Optimization is a common form of decision making, and is ubiquitous in our society. Its applications range from solving Sudoku puzzles to arranging seating in a wedding banquet. The same technology can schedule planes and their crews, coordinate the production of steel, and organize the transportation of iron ore from the mines to the ports. Good decisions in manpower and material resources management also allow corporations to improve profit by millions of dollars. Similar problems also underpin much of our daily lives and are part of determining daily delivery routes for packages, making school timetables, and delivering power to our homes. Despite their fundamental importance, all of these problems are a nightmare to solve using traditional undergraduate computer science methods. This course is intended for students interested in tackling all facets of optimization applications.

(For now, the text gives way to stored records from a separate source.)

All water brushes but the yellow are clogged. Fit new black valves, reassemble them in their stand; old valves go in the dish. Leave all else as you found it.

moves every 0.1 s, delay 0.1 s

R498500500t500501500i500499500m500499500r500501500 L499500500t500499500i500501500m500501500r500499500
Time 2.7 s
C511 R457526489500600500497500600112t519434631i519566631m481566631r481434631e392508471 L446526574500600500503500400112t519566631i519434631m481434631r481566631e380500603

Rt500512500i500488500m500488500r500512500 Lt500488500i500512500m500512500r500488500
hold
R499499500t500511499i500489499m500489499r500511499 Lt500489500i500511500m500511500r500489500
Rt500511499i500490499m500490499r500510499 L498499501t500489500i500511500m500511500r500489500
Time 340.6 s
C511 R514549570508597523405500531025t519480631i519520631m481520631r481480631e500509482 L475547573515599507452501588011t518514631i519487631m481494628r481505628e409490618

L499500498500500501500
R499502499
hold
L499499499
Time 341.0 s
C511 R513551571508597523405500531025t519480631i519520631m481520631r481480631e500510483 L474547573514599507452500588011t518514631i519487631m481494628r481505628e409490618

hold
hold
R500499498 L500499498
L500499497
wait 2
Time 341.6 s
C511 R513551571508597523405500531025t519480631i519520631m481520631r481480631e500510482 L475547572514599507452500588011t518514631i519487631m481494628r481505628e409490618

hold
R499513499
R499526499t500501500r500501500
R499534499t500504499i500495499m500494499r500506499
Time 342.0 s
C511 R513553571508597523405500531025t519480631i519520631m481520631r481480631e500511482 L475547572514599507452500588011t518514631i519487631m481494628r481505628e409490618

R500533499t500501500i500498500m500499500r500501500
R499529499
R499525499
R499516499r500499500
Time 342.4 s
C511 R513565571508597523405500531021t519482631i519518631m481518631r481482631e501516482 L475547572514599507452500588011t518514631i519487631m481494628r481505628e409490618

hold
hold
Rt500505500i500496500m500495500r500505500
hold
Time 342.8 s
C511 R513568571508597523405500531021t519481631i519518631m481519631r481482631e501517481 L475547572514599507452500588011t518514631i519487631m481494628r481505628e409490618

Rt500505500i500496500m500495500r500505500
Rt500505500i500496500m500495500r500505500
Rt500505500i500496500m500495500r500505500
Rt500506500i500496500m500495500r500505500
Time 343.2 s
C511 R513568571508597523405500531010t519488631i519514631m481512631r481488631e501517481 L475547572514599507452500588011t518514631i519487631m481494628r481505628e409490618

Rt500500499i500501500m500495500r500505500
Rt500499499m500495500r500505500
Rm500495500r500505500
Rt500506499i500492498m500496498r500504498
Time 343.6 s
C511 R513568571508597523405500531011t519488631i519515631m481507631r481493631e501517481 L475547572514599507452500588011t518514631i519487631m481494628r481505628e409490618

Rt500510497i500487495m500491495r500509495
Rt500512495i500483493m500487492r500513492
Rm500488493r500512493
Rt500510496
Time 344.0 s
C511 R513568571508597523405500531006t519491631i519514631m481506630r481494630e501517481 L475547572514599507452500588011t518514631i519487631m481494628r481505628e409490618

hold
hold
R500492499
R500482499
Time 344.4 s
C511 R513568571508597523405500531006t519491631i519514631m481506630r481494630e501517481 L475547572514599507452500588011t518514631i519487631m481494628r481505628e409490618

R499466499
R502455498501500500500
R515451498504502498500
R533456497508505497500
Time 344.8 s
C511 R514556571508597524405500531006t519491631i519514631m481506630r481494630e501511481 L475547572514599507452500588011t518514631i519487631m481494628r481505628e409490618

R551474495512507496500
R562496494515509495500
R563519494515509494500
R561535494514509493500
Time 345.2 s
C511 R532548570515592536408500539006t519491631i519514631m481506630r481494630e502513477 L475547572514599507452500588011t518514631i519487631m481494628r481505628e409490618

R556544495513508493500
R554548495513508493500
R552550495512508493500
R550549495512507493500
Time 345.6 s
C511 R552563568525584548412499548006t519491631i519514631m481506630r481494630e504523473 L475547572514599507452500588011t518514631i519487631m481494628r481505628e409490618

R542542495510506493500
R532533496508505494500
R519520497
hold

You will learn an entirely new way to think about solving these challenging problems by stating the problem in a state-of-the-art high level modeling language, and letting library constraint solving software do the rest. This will allow you to unlock the power of industrial solving technologies, which have been perfected over decades by hundreds of PhD researchers. With access to this advanced technology, problems that are considered inconceivable to solve before will suddenly become easy. Watch the course promotional video here:

Course Syllabus

In this first module, you will learn the basics of MiniZinc, a high-level modeling language for discrete optimization problems. Combining the simplicity of MiniZinc with the power of open-source industrial solving technologies, you will learn how to solve applications such as knapsack problems, graph coloring, production planning and tricky Cryptarithm puzzles, with great ease.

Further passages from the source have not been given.